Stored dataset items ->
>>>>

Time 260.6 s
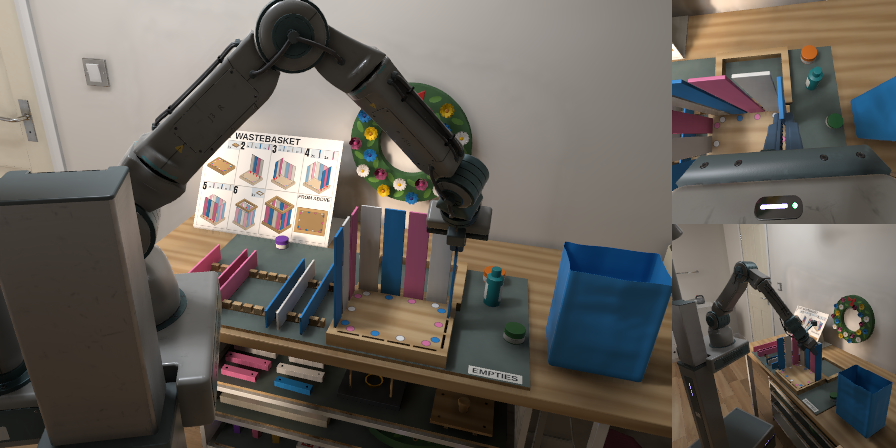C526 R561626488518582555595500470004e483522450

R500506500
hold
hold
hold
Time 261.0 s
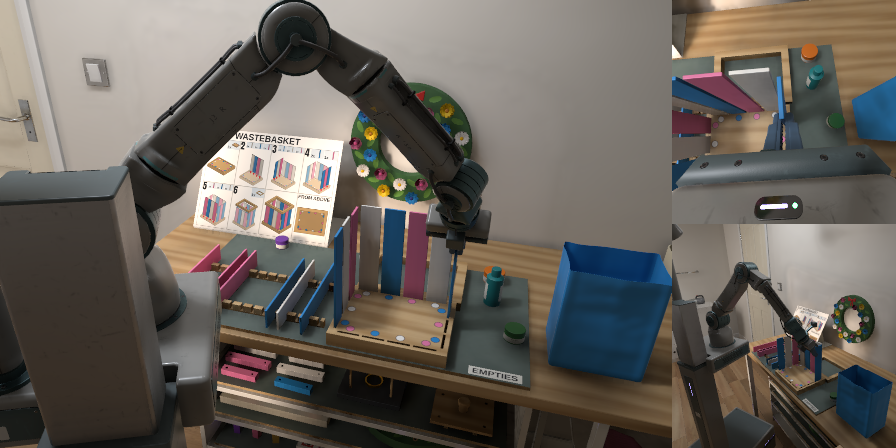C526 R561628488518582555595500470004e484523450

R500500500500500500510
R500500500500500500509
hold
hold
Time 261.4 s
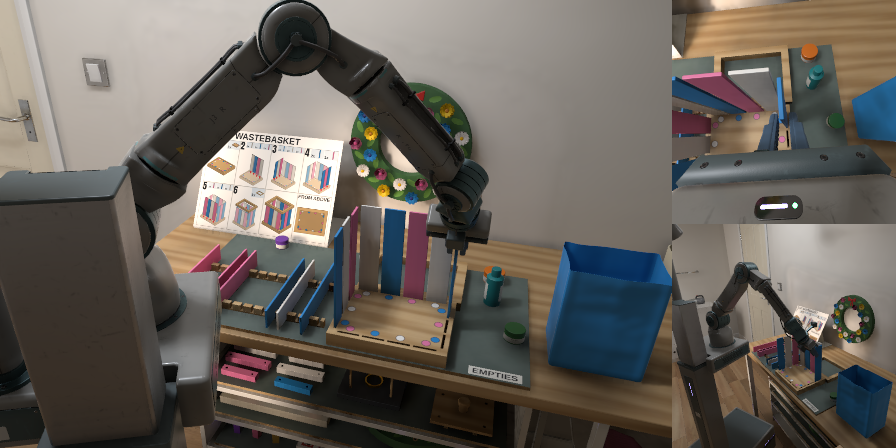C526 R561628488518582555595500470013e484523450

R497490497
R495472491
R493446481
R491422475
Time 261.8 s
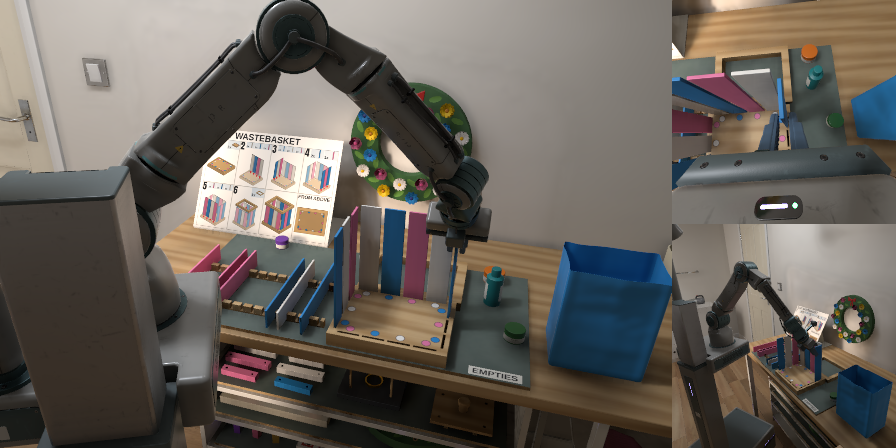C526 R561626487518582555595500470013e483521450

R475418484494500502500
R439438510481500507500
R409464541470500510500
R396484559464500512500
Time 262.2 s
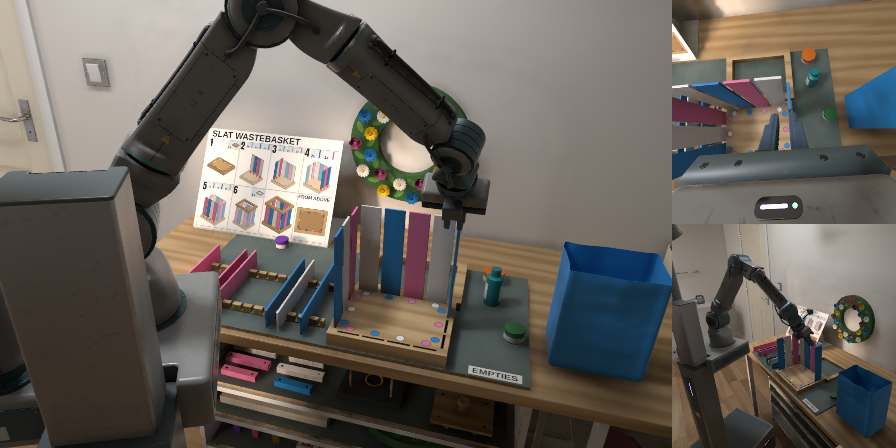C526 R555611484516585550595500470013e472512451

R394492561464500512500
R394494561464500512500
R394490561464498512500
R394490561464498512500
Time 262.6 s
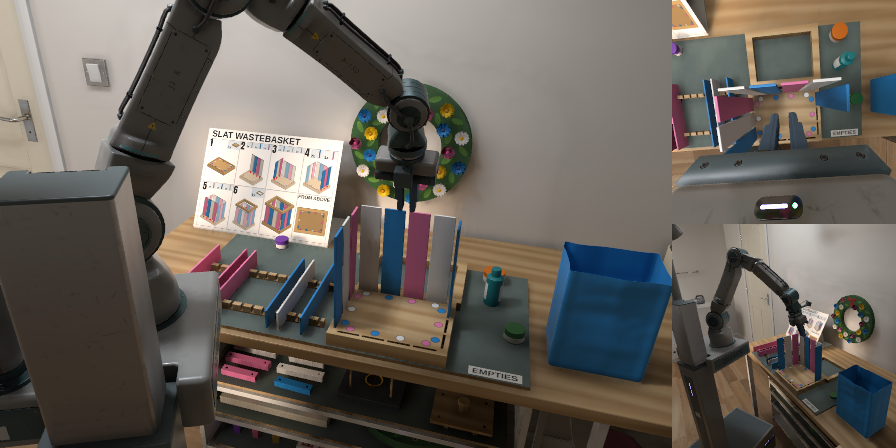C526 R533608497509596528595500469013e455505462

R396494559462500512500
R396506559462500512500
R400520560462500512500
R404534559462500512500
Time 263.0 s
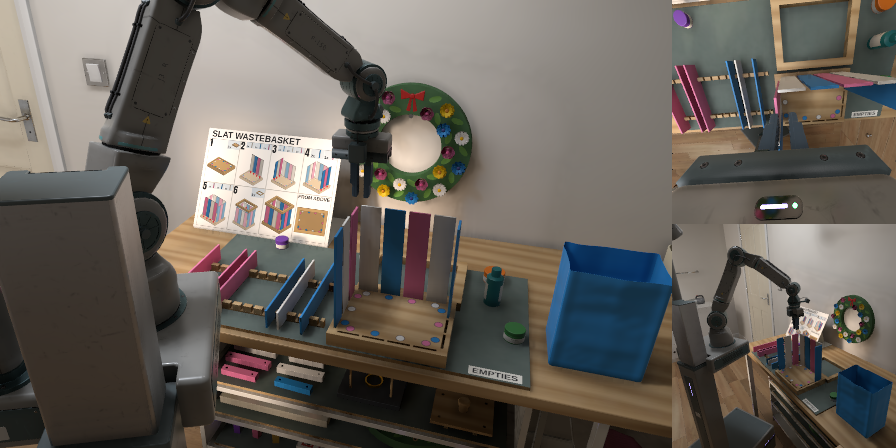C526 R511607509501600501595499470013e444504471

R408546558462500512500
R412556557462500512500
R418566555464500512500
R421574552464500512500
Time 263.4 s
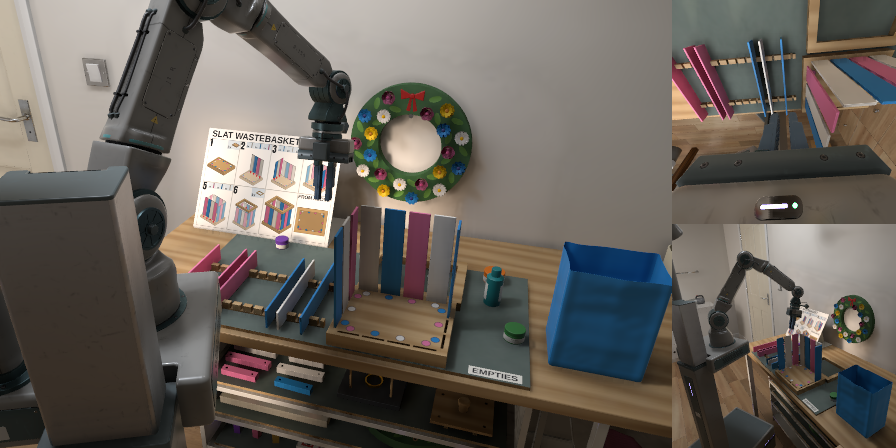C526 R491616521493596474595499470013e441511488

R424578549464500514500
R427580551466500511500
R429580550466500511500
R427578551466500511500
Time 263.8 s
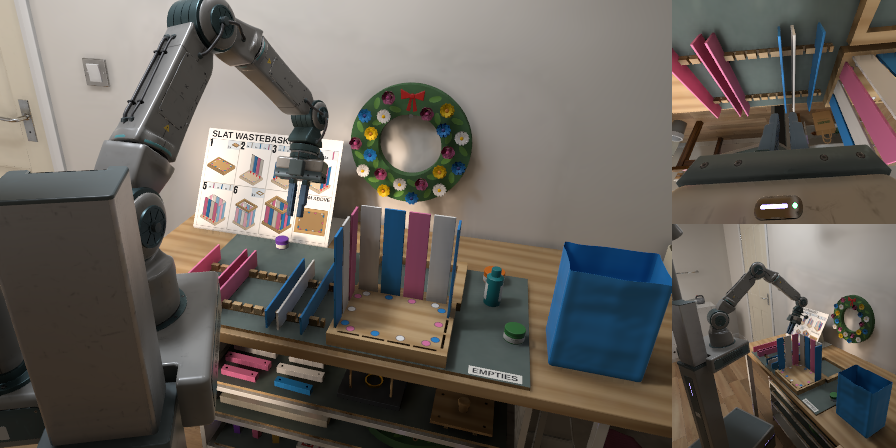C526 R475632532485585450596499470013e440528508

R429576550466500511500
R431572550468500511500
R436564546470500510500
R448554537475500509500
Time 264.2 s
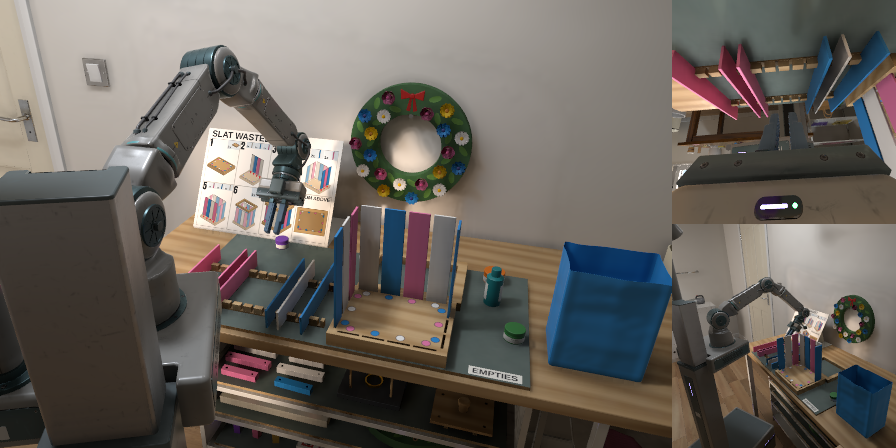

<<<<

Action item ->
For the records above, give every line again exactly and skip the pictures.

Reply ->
Time 260.6 s
C526 R561626488518582555595500470004e483522450

R500506500
hold
hold
hold
Time 261.0 s
C526 R561628488518582555595500470004e484523450

R500500500500500500510
R500500500500500500509
hold
hold
Time 261.4 s
C526 R561628488518582555595500470013e484523450

R497490497
R495472491
R493446481
R491422475
Time 261.8 s
C526 R561626487518582555595500470013e483521450

R475418484494500502500
R439438510481500507500
R409464541470500510500
R396484559464500512500
Time 262.2 s
C526 R555611484516585550595500470013e472512451

R394492561464500512500
R394494561464500512500
R394490561464498512500
R394490561464498512500
Time 262.6 s
C526 R533608497509596528595500469013e455505462

R396494559462500512500
R396506559462500512500
R400520560462500512500
R404534559462500512500
Time 263.0 s
C526 R511607509501600501595499470013e444504471

R408546558462500512500
R412556557462500512500
R418566555464500512500
R421574552464500512500
Time 263.4 s
C526 R491616521493596474595499470013e441511488

R424578549464500514500
R427580551466500511500
R429580550466500511500
R427578551466500511500
Time 263.8 s
C526 R475632532485585450596499470013e440528508

R429576550466500511500
R431572550468500511500
R436564546470500510500
R448554537475500509500
Time 264.2 s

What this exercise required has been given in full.